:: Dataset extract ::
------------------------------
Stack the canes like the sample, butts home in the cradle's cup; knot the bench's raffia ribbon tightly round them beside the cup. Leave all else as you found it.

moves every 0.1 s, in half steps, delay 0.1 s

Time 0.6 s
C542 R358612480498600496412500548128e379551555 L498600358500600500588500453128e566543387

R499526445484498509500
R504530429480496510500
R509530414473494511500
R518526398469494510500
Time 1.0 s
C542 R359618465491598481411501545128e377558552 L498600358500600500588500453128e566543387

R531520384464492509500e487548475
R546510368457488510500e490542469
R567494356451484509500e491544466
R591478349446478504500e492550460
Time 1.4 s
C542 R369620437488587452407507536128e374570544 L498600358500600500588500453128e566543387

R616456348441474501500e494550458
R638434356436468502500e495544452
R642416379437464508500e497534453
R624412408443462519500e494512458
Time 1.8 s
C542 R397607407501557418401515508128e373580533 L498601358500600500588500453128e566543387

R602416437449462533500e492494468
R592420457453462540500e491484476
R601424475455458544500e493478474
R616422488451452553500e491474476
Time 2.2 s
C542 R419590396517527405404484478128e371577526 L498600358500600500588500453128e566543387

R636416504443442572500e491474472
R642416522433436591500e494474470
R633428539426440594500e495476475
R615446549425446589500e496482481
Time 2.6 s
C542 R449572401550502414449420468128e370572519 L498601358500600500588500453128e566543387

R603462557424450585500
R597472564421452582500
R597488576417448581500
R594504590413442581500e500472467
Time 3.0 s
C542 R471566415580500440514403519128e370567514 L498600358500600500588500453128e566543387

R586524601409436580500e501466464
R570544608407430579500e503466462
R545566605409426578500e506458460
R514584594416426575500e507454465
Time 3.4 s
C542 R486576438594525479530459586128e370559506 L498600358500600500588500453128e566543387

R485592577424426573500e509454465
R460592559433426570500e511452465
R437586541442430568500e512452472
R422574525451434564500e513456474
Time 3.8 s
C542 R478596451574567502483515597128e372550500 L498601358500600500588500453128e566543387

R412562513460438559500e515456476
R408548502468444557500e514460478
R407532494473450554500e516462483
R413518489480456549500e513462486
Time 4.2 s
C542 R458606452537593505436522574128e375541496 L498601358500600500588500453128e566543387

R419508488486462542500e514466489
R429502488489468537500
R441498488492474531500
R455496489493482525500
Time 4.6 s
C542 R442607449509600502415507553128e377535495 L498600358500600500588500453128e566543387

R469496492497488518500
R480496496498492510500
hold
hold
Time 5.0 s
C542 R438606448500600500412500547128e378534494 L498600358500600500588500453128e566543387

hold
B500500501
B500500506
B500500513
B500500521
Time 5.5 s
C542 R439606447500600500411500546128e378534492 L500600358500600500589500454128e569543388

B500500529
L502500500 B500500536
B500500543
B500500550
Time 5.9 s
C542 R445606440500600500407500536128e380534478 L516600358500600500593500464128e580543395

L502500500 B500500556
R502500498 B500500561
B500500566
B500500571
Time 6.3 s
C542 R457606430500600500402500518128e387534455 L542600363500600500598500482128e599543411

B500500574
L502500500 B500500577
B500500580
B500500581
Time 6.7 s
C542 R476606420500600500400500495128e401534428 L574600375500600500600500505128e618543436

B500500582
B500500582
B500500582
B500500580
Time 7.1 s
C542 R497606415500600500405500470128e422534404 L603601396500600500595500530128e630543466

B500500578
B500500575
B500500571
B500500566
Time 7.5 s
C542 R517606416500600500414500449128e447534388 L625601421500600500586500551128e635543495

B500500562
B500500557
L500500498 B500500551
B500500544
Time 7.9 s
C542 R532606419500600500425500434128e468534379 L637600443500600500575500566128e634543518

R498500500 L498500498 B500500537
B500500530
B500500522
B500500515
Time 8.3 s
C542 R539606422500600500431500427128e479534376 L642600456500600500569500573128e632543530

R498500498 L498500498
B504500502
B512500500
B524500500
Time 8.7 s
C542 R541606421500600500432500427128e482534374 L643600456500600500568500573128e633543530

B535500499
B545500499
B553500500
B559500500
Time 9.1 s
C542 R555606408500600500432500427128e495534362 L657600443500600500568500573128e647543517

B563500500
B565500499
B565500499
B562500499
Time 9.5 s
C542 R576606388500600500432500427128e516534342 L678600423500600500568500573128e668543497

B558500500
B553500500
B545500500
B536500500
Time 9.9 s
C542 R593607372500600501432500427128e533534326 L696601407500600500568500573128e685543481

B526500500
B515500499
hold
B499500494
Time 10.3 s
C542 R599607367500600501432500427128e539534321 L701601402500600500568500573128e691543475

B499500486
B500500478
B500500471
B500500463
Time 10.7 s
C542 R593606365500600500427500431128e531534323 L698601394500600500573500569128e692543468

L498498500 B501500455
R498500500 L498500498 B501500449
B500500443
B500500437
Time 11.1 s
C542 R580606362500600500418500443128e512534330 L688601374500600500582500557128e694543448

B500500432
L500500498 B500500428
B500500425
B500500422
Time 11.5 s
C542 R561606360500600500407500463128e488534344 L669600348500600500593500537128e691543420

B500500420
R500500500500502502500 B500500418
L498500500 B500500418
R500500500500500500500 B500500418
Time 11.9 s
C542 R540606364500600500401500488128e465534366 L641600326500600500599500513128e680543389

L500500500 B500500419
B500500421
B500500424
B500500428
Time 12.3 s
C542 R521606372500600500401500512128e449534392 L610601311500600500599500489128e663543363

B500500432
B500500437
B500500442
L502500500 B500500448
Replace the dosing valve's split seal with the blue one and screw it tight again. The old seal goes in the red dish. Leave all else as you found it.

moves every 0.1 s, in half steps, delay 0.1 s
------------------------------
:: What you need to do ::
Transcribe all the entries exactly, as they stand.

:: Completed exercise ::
Stack the canes like the sample, butts home in the cradle's cup; knot the bench's raffia ribbon tightly round them beside the cup. Leave all else as you found it.

moves every 0.1 s, in half steps, delay 0.1 s

Time 0.6 s
C542 R358612480498600496412500548128e379551555 L498600358500600500588500453128e566543387

R499526445484498509500
R504530429480496510500
R509530414473494511500
R518526398469494510500
Time 1.0 s
C542 R359618465491598481411501545128e377558552 L498600358500600500588500453128e566543387

R531520384464492509500e487548475
R546510368457488510500e490542469
R567494356451484509500e491544466
R591478349446478504500e492550460
Time 1.4 s
C542 R369620437488587452407507536128e374570544 L498600358500600500588500453128e566543387

R616456348441474501500e494550458
R638434356436468502500e495544452
R642416379437464508500e497534453
R624412408443462519500e494512458
Time 1.8 s
C542 R397607407501557418401515508128e373580533 L498601358500600500588500453128e566543387

R602416437449462533500e492494468
R592420457453462540500e491484476
R601424475455458544500e493478474
R616422488451452553500e491474476
Time 2.2 s
C542 R419590396517527405404484478128e371577526 L498600358500600500588500453128e566543387

R636416504443442572500e491474472
R642416522433436591500e494474470
R633428539426440594500e495476475
R615446549425446589500e496482481
Time 2.6 s
C542 R449572401550502414449420468128e370572519 L498601358500600500588500453128e566543387

R603462557424450585500
R597472564421452582500
R597488576417448581500
R594504590413442581500e500472467
Time 3.0 s
C542 R471566415580500440514403519128e370567514 L498600358500600500588500453128e566543387

R586524601409436580500e501466464
R570544608407430579500e503466462
R545566605409426578500e506458460
R514584594416426575500e507454465
Time 3.4 s
C542 R486576438594525479530459586128e370559506 L498600358500600500588500453128e566543387

R485592577424426573500e509454465
R460592559433426570500e511452465
R437586541442430568500e512452472
R422574525451434564500e513456474
Time 3.8 s
C542 R478596451574567502483515597128e372550500 L498601358500600500588500453128e566543387

R412562513460438559500e515456476
R408548502468444557500e514460478
R407532494473450554500e516462483
R413518489480456549500e513462486
Time 4.2 s
C542 R458606452537593505436522574128e375541496 L498601358500600500588500453128e566543387

R419508488486462542500e514466489
R429502488489468537500
R441498488492474531500
R455496489493482525500
Time 4.6 s
C542 R442607449509600502415507553128e377535495 L498600358500600500588500453128e566543387

R469496492497488518500
R480496496498492510500
hold
hold
Time 5.0 s
C542 R438606448500600500412500547128e378534494 L498600358500600500588500453128e566543387

hold
B500500501
B500500506
B500500513
B500500521
Time 5.5 s
C542 R439606447500600500411500546128e378534492 L500600358500600500589500454128e569543388

B500500529
L502500500 B500500536
B500500543
B500500550
Time 5.9 s
C542 R445606440500600500407500536128e380534478 L516600358500600500593500464128e580543395

L502500500 B500500556
R502500498 B500500561
B500500566
B500500571
Time 6.3 s
C542 R457606430500600500402500518128e387534455 L542600363500600500598500482128e599543411

B500500574
L502500500 B500500577
B500500580
B500500581
Time 6.7 s
C542 R476606420500600500400500495128e401534428 L574600375500600500600500505128e618543436

B500500582
B500500582
B500500582
B500500580
Time 7.1 s
C542 R497606415500600500405500470128e422534404 L603601396500600500595500530128e630543466

B500500578
B500500575
B500500571
B500500566
Time 7.5 s
C542 R517606416500600500414500449128e447534388 L625601421500600500586500551128e635543495

B500500562
B500500557
L500500498 B500500551
B500500544
Time 7.9 s
C542 R532606419500600500425500434128e468534379 L637600443500600500575500566128e634543518

R498500500 L498500498 B500500537
B500500530
B500500522
B500500515
Time 8.3 s
C542 R539606422500600500431500427128e479534376 L642600456500600500569500573128e632543530

R498500498 L498500498
B504500502
B512500500
B524500500
Time 8.7 s
C542 R541606421500600500432500427128e482534374 L643600456500600500568500573128e633543530

B535500499
B545500499
B553500500
B559500500
Time 9.1 s
C542 R555606408500600500432500427128e495534362 L657600443500600500568500573128e647543517

B563500500
B565500499
B565500499
B562500499
Time 9.5 s
C542 R576606388500600500432500427128e516534342 L678600423500600500568500573128e668543497

B558500500
B553500500
B545500500
B536500500
Time 9.9 s
C542 R593607372500600501432500427128e533534326 L696601407500600500568500573128e685543481

B526500500
B515500499
hold
B499500494
Time 10.3 s
C542 R599607367500600501432500427128e539534321 L701601402500600500568500573128e691543475

B499500486
B500500478
B500500471
B500500463
Time 10.7 s
C542 R593606365500600500427500431128e531534323 L698601394500600500573500569128e692543468

L498498500 B501500455
R498500500 L498500498 B501500449
B500500443
B500500437
Time 11.1 s
C542 R580606362500600500418500443128e512534330 L688601374500600500582500557128e694543448

B500500432
L500500498 B500500428
B500500425
B500500422
Time 11.5 s
C542 R561606360500600500407500463128e488534344 L669600348500600500593500537128e691543420

B500500420
R500500500500502502500 B500500418
L498500500 B500500418
R500500500500500500500 B500500418
Time 11.9 s
C542 R540606364500600500401500488128e465534366 L641600326500600500599500513128e680543389

L500500500 B500500419
B500500421
B500500424
B500500428
Time 12.3 s
C542 R521606372500600500401500512128e449534392 L610601311500600500599500489128e663543363

B500500432
B500500437
B500500442
L502500500 B500500448
Replace the dosing valve's split seal with the blue one and screw it tight again. The old seal goes in the red dish. Leave all else as you found it.

moves every 0.1 s, in half steps, delay 0.1 s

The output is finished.